Érase que se era (porque hay cuentos que tienen que empezar de manera distinta a “érase una vez”) un pequeño abalorio lisonjero que iba por la vida repartiendo sonrisas. Sonrisas que tornaron en mueca una vez que se vio solo. Solo y desamparado. Desde que se cayó de aquella prenda tan bonita, el abalorio iba dando vueltas por el mundo. El mundo, como todos los mundos que hay, era su entorno más cercano. Y el de nuestro héroe lisonjero, como el de muchos otros de los cuentos de Juan Pedro Mercería, se circunscribía al Casco Antiguo de Badajoz. Calle Abajo o calle arriba, ya me comprenderán. El abalorio, no es que estuviera triste, es que iba llorando por las esquinas. No conseguía más abalorios con los que conformar un bello adorno o complemento. Toda su vida había sido de lucirse junto a otros abalorios.
¿Qué será de mí? ¿Qué será de mí si no consigo otros abalorios con los que juntarme? ¿Pasaré el resto de mi vida como un abalorio perdido? ¿Me tendré que conformar con los espacios que queden sueltos porque se pierden otros abalorios?
¡Déjate de lágrimas lisonjeras! Así nunca conseguirás nada, le dijeron.
¿Quién me habla?, respondió turbado. Turbado como puede turbarse un abalorio, lisonjero o no, que está solo, sin más abalorios que le acompañen formando algo más bello y mayor, que tampoco es demasiado.
Soy yo, el broche. ¿Me recuerdas?
¡Cómo olvidarte!, respondió nuestro héroe recordando el broche con el que compartió tanto en aquel collar en el que vivía. ¿Qué haces por aquí?
Pues, ¿qué voy a hacer por aquí? Lo mismo que tú, pero sin llorar por las esquinas, que me oxido.
Se pusieron al día. Nuestro abalorio no había reparado, hasta aquel momento, que si él estaba perdido y solo, el resto del collar también lo estaría. No cayó en la cuenta de que el broche, pese a no ser estrictamente un abalorio, era completamente necesario. Aunque no fuera lisonjero sino funcional.
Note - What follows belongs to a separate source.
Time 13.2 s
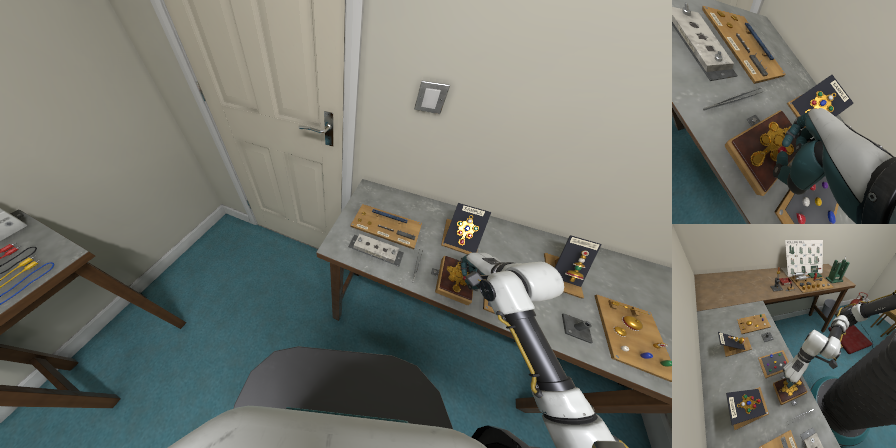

Recordaron aquel terrible momento, no muy lejos de allí donde se encontraban, en el que todos salieron despedidos de aquel precioso cuello que adornaban felices y dichosos, sin pensar que podían cambiar las cosas. El broche le puso al día contando que todo fue un malentendido, que un exceso de pasión en la puerta de un bar hizo que el collar quebrara por un movimiento torpe en la calle, presos, la dueña del cuello y del collar, y el apasionado que se encontró, de un fuego interno que les hizo moverse torpemente y que rompió el collar sin que ninguno de los dos reparara en ello.
Cumplimos nuestra función, amigo, dijo el broche.
¿Cómo?
Adornamos tanto que funcionó. Alguien se fijó en el cuello donde estábamos, en su propietaria, y ella se sintió bien y se dejó llevar.
¿Y ahora?
Buena pregunta.

Eran muchas las historias que se contaban sobre los abalorios perdidos. Menos sobre los broches. Estos suelen ser más reciclables. Sin duda, el broche estaba menos triste y desconsolado, más tranquilo que nuestro protagonista.
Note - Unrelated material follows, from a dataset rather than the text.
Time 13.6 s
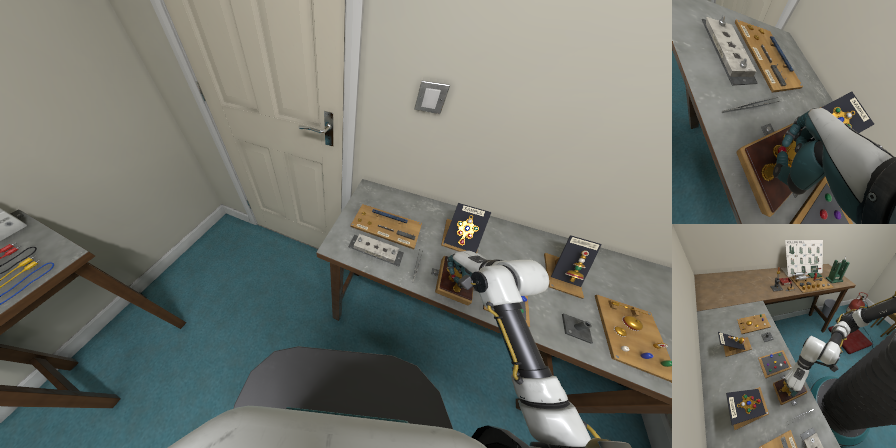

No sé. He oído que por aquí puede haber solución.
¿Dónde?
En Juan Pedro Mercería seguro que nos pueden poner en contacto con otros abalorios. Podemos buscar a elementos similares a nosotros y perdernos entre ellos. Sabes que solos valemos poco. Nos adentraremos y poco a poco podremos rodearnos de abalorios que merezcan la pena y, si alguien se encapricha de nosotros, llegar a formar un conjunto que merezca la pena. ¿Lo entiendes, lisonjero?
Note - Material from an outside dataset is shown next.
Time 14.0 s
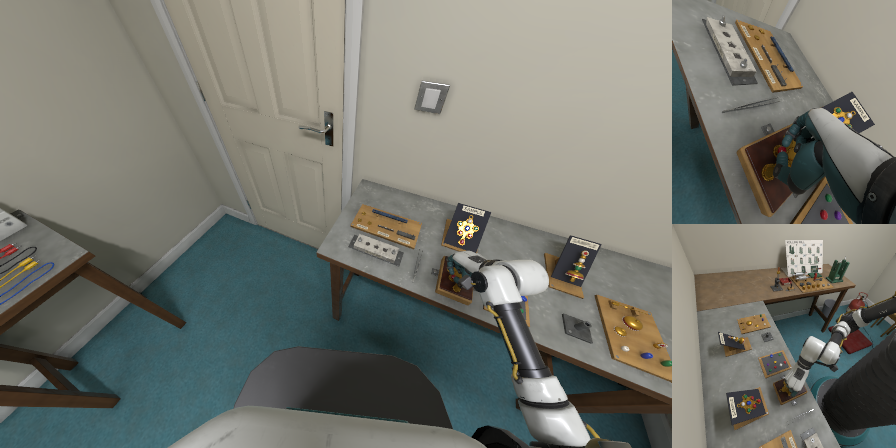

Dicen que el abalorio lisonjero no se llamaba realmente así. Que lo de “lisonjero” lo encontró una noche rara, en un poema de Quevedo. Dicen tantas cosas… El abalorio lisonjero no tenía propósito ni dueño. Y no hay nada peor para un abalorio (sea lisonjero o no) que no tener un propósito por el que vivir o, cuanto menos, un dueño con el que contar para que le dé un propósito en algún momento. Todas y todos somos abalorios, algunos más lisonjeros que otros, porque formamos parte de un adorno mayor. Un adorno que alegra la vida a quien lo ve.
¿Qué es un abalorio? ¿Tenemos sentido por nosotros mismos? No. Necesitamos a más abalorios. Juntarnos y hacer que la gente sonría viendo lo que somos en conjunto…
Vamos a ver, pero tú, ¿qué es lo que buscas?
…O que, llegado el caso, enamoremos.

Nosotros un día formamos parte de un collar muy bonito. Precioso, me atrevería a decir, seguía contando, absorto, el abalorio. Ese collar fue el vínculo perfecto entre dos personas que acabaron enamorándose y viviendo una mágica historia de amor.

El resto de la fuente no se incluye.